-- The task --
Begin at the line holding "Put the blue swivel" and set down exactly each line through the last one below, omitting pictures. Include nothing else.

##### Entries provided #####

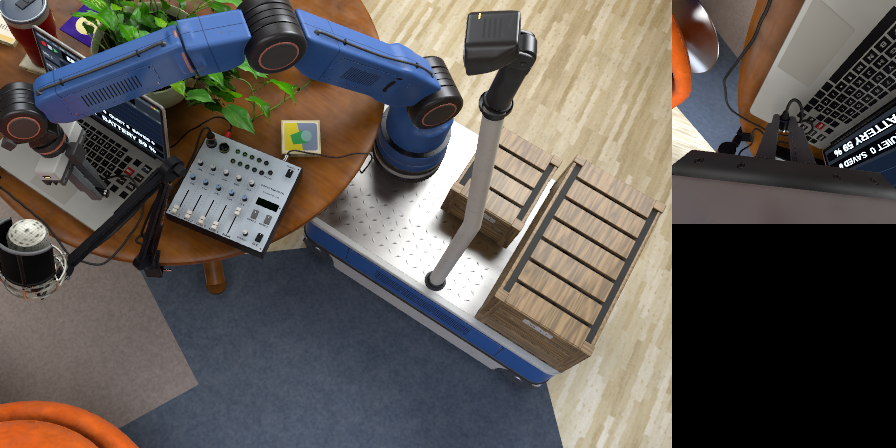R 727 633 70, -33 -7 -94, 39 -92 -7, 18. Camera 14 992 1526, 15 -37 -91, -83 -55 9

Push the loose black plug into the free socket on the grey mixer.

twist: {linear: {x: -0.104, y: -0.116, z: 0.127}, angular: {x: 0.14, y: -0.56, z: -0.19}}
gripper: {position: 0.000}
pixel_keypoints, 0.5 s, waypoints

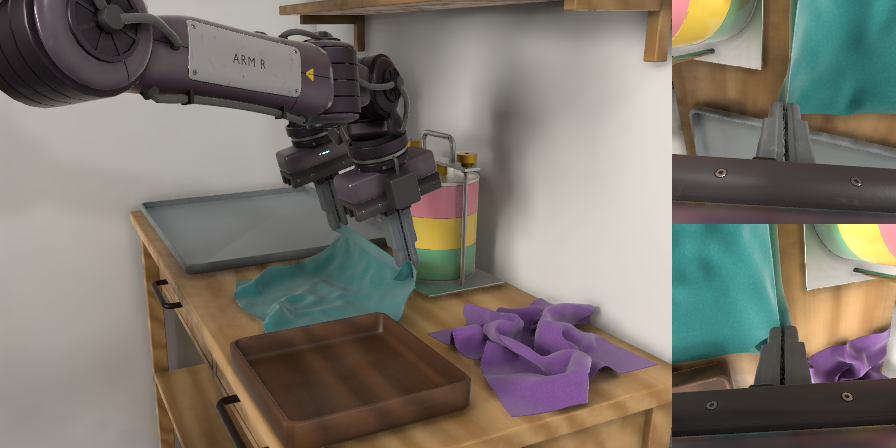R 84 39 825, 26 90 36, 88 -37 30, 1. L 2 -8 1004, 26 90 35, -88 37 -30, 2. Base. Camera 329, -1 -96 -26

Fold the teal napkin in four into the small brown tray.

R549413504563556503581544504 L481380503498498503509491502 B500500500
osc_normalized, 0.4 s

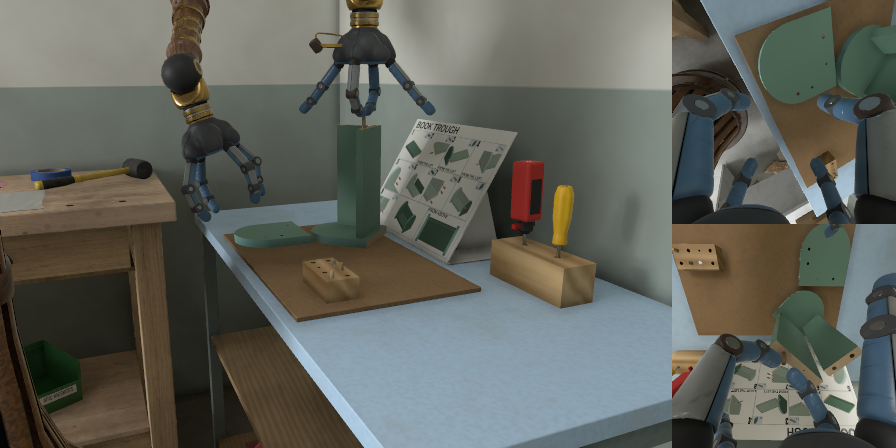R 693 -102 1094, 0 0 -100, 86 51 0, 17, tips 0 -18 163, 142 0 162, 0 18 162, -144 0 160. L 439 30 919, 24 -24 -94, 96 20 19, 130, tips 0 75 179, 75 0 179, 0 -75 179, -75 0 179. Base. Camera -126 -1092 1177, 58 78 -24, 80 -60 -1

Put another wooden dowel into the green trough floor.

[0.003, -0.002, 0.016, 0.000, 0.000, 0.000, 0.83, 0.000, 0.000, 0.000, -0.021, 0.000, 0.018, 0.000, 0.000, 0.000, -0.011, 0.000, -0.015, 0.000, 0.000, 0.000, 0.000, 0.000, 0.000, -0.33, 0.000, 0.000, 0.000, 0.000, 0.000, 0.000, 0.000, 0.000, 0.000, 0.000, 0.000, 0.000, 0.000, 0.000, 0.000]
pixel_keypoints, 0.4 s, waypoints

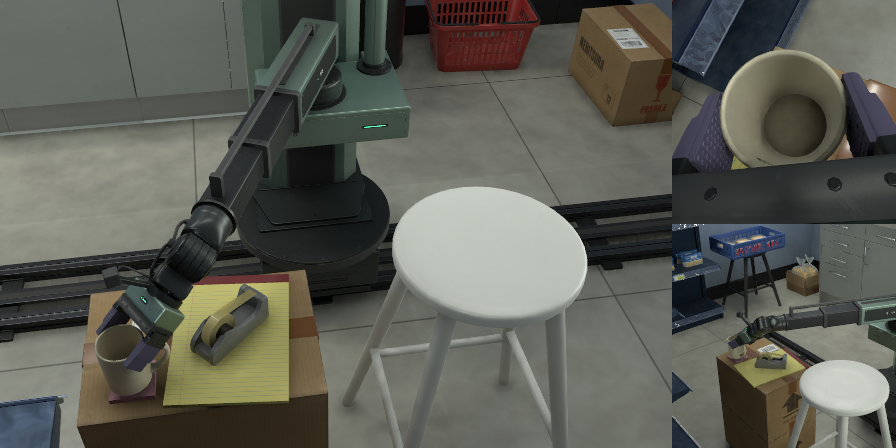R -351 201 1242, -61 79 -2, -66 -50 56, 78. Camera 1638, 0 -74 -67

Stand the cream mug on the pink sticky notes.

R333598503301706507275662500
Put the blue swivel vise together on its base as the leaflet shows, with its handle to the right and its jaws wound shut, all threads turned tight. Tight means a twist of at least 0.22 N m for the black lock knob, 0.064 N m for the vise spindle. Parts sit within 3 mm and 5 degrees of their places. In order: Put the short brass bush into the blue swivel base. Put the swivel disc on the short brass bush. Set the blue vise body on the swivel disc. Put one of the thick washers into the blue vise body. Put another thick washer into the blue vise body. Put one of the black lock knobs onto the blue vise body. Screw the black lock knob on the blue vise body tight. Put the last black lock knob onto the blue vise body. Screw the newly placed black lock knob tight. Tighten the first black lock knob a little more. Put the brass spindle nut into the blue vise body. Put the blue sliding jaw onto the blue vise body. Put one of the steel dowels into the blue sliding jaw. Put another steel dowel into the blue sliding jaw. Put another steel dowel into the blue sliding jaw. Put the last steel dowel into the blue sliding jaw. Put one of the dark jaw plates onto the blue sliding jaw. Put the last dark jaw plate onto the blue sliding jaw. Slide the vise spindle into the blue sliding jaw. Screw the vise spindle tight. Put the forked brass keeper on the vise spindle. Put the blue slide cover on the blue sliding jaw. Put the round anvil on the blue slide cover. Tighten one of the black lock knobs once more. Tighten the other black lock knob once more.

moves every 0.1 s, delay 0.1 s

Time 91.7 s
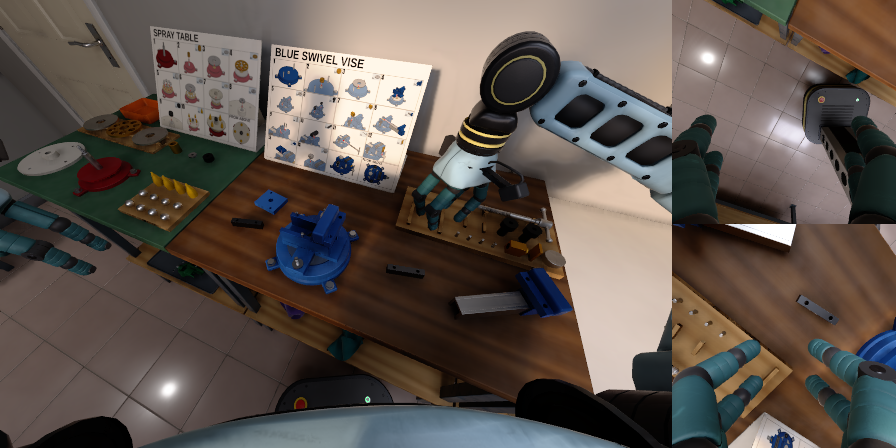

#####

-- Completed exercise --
Put the blue swivel vise together on its base as the leaflet shows, with its handle to the right and its jaws wound shut, all threads turned tight. Tight means a twist of at least 0.22 N m for the black lock knob, 0.064 N m for the vise spindle. Parts sit within 3 mm and 5 degrees of their places. In order: Put the short brass bush into the blue swivel base. Put the swivel disc on the short brass bush. Set the blue vise body on the swivel disc. Put one of the thick washers into the blue vise body. Put another thick washer into the blue vise body. Put one of the black lock knobs onto the blue vise body. Screw the black lock knob on the blue vise body tight. Put the last black lock knob onto the blue vise body. Screw the newly placed black lock knob tight. Tighten the first black lock knob a little more. Put the brass spindle nut into the blue vise body. Put the blue sliding jaw onto the blue vise body. Put one of the steel dowels into the blue sliding jaw. Put another steel dowel into the blue sliding jaw. Put another steel dowel into the blue sliding jaw. Put the last steel dowel into the blue sliding jaw. Put one of the dark jaw plates onto the blue sliding jaw. Put the last dark jaw plate onto the blue sliding jaw. Slide the vise spindle into the blue sliding jaw. Screw the vise spindle tight. Put the forked brass keeper on the vise spindle. Put the blue slide cover on the blue sliding jaw. Put the round anvil on the blue slide cover. Tighten one of the black lock knobs once more. Tighten the other black lock knob once more.

moves every 0.1 s, delay 0.1 s

Time 91.7 s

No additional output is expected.